NS record is a shortened abbreviation for the nameserver record. It indicates which nameserver (DNS server) is authoritative for a particular domain. This is vital because a domain can have multiple NS records, indicating primary and secondary nameservers.
Authoritative nameservers are responsible for resolving queries for the hostname containing the actual DNS records. Moreover, an authoritative DNS server contains the actual DNS records and information specific to the domain it serves.
An NS record determines which IP address should access a particular server. Accordingly, NS records generally inform a DNS service where to look for a domain’s name and other associated information.
SOA stands for start of authority. SOA records are used to store purely administrative information regarding a domain or zone. A DNS zone is similar to a namespace and spans a domain name, many domain names, and subdomains. Consequently, a DNS zone simply contains the DNS entries for your domain.
SOA records include rudimentary information such as the domain’s most recently updated timestamp, its administrator’s email address (RNAME), and its TTL (time to live) to indicate how long the server waits between refreshes. It also identifies the primary nameserver (MNAME) for the zone it covers.
SOA records are also used by the DNS zone to confirm zone transfers according to IETF standards.
PTR is a DNS pointer record that allows reverse lookups in a domain. You can think of it as the opposite of an A record, since an A record provides the IP address of a domain, while a PTR record provides the domain of the associated IP address.
For instance, instead of showing an IP address like blog.google.com, the PTR record will display the site’s actual host, which in this example is blogger.l.google.com.
TSIG stands for transaction signature and serves as a network protocol for securely updating a DNS database. It is also referred to as Secret Key Transaction Authentication. As a DNS record, TSIG is primarily used for authentication in DNS systems.
TSIG is optional, but in an era where hackers are expanding their targets, TSIG is recommended to prevent bad actors from subverting DNS systems. It uses a combination of shared secret keys and one-way hashing to ensure DNS packets originate from an authorized sender.

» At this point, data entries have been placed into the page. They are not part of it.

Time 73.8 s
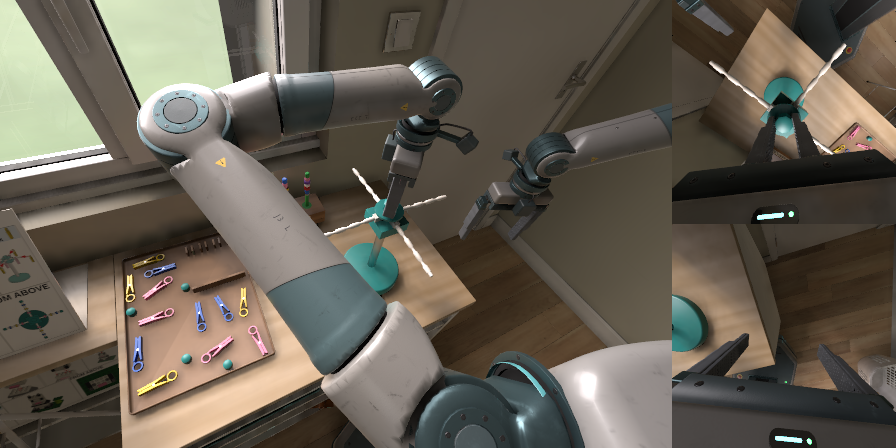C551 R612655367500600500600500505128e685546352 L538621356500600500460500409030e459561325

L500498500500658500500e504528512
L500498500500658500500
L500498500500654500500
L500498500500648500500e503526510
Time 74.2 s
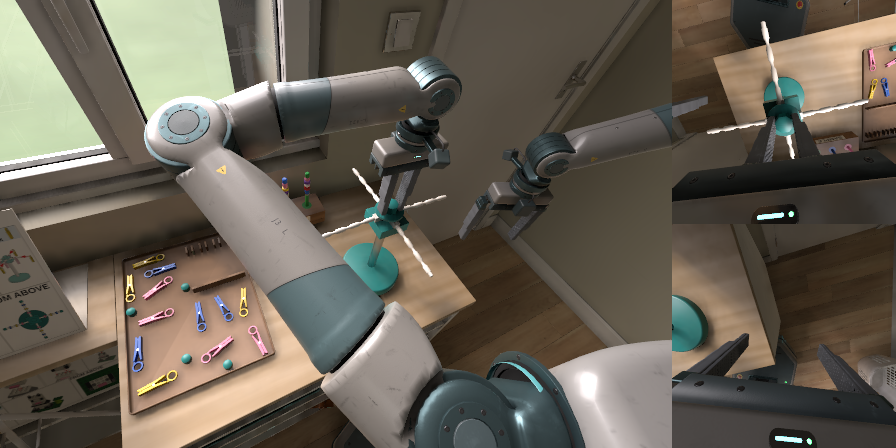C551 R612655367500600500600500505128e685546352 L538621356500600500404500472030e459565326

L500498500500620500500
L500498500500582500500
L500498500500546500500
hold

CAA stands for Certificate Authority Authorization. These DNS records highlight the certificate authorities (CA) permitted to issue SSL certificates for the domain or fully qualified domain name (FQDN).

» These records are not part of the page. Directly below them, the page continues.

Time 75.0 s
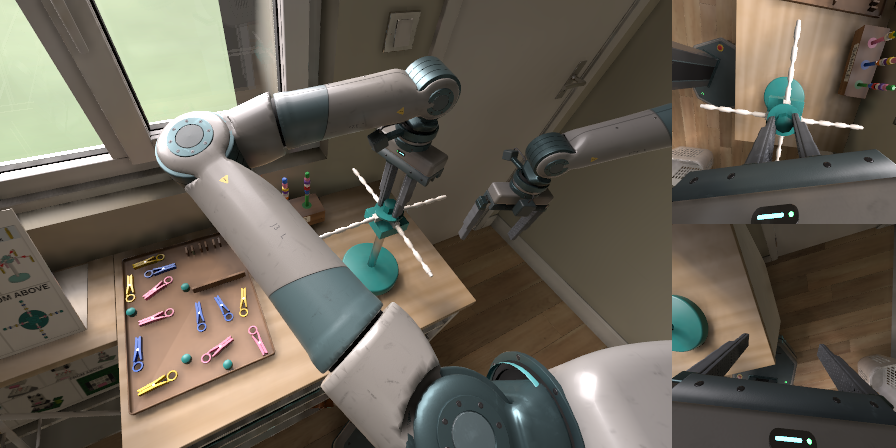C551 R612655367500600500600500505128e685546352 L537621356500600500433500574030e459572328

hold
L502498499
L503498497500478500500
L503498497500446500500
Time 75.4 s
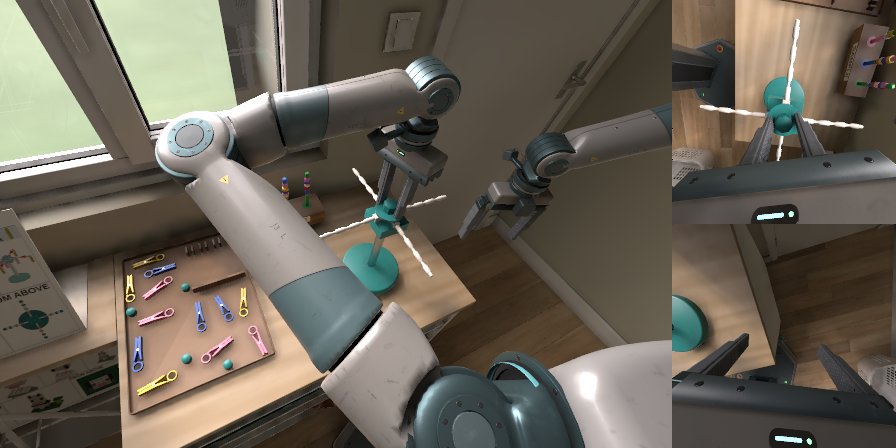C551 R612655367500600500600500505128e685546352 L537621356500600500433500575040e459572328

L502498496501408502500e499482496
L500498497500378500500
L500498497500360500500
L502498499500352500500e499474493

As a domain owner, the CAA record allows you to specify one or more CAs, thereby smoothing out certificate issuance problems and providing a measure of standardization throughout your organization.
Transport Layer Security Authentication (TLSA) is a key specification record. It improves DNS security and reduces malicious attacks by specifying which keys can be used for a given domain’s TLS servers.
However, TLSA records only work if the Domain Name System Security Extensions (DNSSEC) feature is enabled on your system.
The TLSA is made up of three parts.
The first is a protocol, either standard (TCP, UDP, or SCTP) or user-defined. The second element is a port number on which the TLS server listens. The third part is a server hostname.
A delegation signer (DS) record is used to secure DNSSEC delegations. DNSSEC adds cryptographic signatures to existing DNS records. As such, a DS record is created and used to establish a chain of trust when DNSSEC signing has been configured.
Together with DNSSEC, DS records prevent attackers from poisoning or manipulating responses to DNS requests.
As its name implies, DNSKEY holds a public signing key used to verify DNSSEC signatures. Both DNSKEY and DS were created as DNS records to facilitate DNSSEC encryption with cryptographic signatures.